If you bring your own computer:

  • Chain hotels usually provide in-room Internet connections, sometimes wireless, either included with the price of the room or at an additional charge. Local establishments like bed-and-breakfasts and roadside motels are less likely to have Internet access.
  • Many coffee shops and bookstores provide free wireless Internet access, though you may need to make a purchase first. Starbucks, the country's largest coffee chain, now offers free public WiFi at all company-owned stores.
  • Public libraries frequently offer free WiFi.
  • Some cities have free WiFi access that spans a central business district (several square miles) or even citywide.
  • Most colleges and universities offer free WiFi in their libraries and student centers (sometimes called "student union"). Public access to these buildings varies from school to school. Some institutions severely restrict library access—for example, very few library buildings at Harvard University are open to the general public. Public (state-supported) schools generally open their library buildings to the general public. If you happen to be near a college or university with more than one library, note that the school's main library is generally open for longer hours than a subject-specific library or the student center. In any case, it doesn't hurt to check with the school's library regarding public access to buildings and WiFi.
  • Airports, even smaller regional ones, usually provide WiFi within passenger terminals, usually for a nominal charge.
  • If driving, in a pinch you can always park in a chain hotel parking lot, on a crowded suburban/urban residential street, or by a commercial strip by coffeeshops or libraries, and grab WiFi access from your car. Unlike Europe, most WiFi signals are not password protected and can be easily accessed. Some local municipalities are outlawing this practice, but enforcement is nearly non-existent.
  • You can also purchase a mobile broadband modem which can be attached to your laptop via a USB drive and subscribe to a prepaid plan. Service providers include Verizon Wireless and Virgin Mobile (Sprint).
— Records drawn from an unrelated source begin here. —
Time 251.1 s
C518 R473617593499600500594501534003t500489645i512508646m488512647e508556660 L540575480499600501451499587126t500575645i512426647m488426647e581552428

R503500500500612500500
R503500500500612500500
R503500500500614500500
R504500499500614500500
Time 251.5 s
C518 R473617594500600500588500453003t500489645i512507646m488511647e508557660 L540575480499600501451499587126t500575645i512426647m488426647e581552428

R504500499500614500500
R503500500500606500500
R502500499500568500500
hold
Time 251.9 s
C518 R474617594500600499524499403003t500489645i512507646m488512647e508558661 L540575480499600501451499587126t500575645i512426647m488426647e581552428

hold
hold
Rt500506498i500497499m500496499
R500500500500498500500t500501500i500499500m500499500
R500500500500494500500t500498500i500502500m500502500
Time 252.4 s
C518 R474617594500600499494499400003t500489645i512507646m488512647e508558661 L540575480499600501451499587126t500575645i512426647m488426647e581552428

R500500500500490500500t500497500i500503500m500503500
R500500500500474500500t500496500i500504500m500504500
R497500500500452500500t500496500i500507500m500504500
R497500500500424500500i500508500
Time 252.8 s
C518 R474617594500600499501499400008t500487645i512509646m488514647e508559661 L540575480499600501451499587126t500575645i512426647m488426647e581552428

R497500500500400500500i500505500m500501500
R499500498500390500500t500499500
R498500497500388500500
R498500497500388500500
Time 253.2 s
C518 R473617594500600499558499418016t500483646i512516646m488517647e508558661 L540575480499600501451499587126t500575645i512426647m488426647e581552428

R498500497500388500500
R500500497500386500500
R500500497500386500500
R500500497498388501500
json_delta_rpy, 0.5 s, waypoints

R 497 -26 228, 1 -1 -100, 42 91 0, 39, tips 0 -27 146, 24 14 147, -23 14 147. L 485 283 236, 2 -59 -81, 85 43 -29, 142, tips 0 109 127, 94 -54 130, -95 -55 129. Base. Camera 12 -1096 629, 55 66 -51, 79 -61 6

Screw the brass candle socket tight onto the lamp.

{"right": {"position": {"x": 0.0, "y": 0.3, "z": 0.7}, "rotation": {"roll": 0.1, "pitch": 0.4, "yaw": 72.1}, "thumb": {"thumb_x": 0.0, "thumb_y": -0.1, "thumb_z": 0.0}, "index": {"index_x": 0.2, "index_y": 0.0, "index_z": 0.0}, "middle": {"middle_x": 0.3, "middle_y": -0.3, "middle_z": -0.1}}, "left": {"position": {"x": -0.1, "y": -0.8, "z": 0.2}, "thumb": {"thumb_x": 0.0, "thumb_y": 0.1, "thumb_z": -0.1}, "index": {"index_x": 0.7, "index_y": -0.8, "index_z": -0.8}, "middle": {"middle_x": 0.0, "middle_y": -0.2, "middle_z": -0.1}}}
If you don't have your own computer:

  • Internet cafes can still be found in some larger cities (e.g. New York and Los Angeles)
  • Some locations such as airports and shopping malls have pay-per-use internet access terminals, where 3-5 minutes of web time can be purchased for $1, although these are becoming increasingly rare and typically use older, slower dial-up technology rather than offer broadband speeds.
  • Nearly all public libraries have PC terminals with broadband internet access (and usually productivity software such as Microsoft Word) available for free, public use (this is the reason why the U.S. lacks internet cafes!). You may need a library card to access services, although staff will frequently make exceptions for visitors.
  • The best bet for computer rental is a "photocopy shop" such as FedEx Kinko's, now in the process of rebranding as FedEx Office (+1 800 2KINKOS/ 1 800 254 6567), which is a national chain.
  • Some higher-end hotels have "business centers" where you can use a computer connected to the internet, fax a message, use a printer and make copies.
  • Another, albeit less likely, possibility is a university library. Private universities in larger cities tend to restrict entry to the library building itself to enrolled students and faculty. Public university libraries are generally required by law to be open to the public (at least as far as books go), but almost invariably a student login is required to access computer terminals. Public university libraries sometimes have one or two computer terminals set up for visitor use, but its always best to call ahead to be certain first.